Initialement prévue 24 heures plus tôt, l’ascension avait été reportée à cause d’une météo capricieuse, ajoutant une couche de tension supplémentaire à un projet déjà hors norme [1] woguclimbing.com. Mais une fois le feu vert donné, rien ne pouvait plus arrêter le grimpeur le plus célèbre de sa génération.
Une ascension millimétrée suivie en direct
Peu après 6 heures du matin, heure locale, Alex Honnold a posé les mains sur la façade de verre et d’acier du géant taïwanais. Le monde entier a pu suivre chaque mouvement grâce à l’émission “Skyscraper Live” de Netflix. Équipé d’un micro et d’une caméra, le grimpeur est resté connecté à son équipe, partageant ses sensations tout au long de sa progression vertigineuse.
L’ascension a duré précisément 1 heure, 31 minutes et 34 secondes, un temps quasi identique à ses prévisions, comme le confirme la vidéo officielle de l’événement [7] youtube.com. Pendant ces 91 minutes, des millions de personnes ont retenu leur souffle, à commencer par sa femme, Sanni McCandless, qui confiait au départ essayer de « rester calme et profiter du moment ».

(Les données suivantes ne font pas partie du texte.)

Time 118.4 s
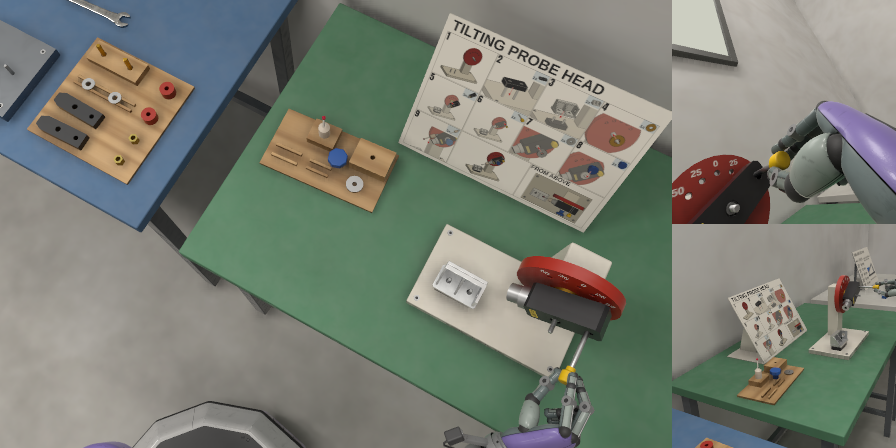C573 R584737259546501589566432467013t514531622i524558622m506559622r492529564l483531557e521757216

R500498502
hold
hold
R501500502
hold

Un défi technique et mental
Grimper un gratte-ciel n’est pas une mince affaire. La difficulté de la voie était estimée à 6c, un niveau bien inférieur à ce que Honnold peut grimper en falaise. Cependant, la nature de l’exercice changeait complètement la donne.

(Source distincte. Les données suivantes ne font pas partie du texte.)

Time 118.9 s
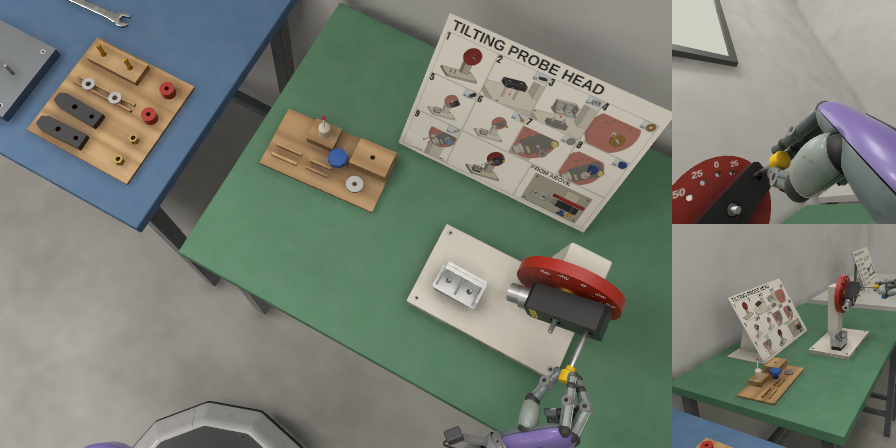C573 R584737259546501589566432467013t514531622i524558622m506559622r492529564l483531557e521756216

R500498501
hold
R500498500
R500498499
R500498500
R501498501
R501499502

- Des prises minimalistes : La façade métallique offrait peu d’aspérités franches.
- Une exposition constante : Le moindre faux pas était interdit, avec 508 mètres de vide sous ses chaussons.

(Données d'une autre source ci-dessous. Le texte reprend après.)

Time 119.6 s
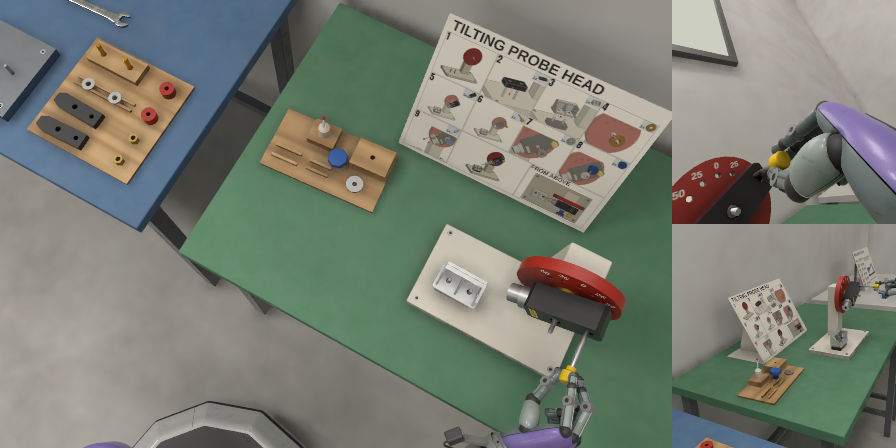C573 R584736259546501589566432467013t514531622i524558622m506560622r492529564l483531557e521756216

- Le vent : Un facteur imprévisible qui peut déstabiliser le grimpeur à tout moment.
- La pression médiatique : Grimper sous les yeux du monde entier ajoute une charge mentale considérable.
Au sommet, visiblement fatigué mais soulagé, il a simplement confié : « Je suis vraiment content… et assez fatigué. La fin était très physique, mes bras commençaient vraiment à tirer. »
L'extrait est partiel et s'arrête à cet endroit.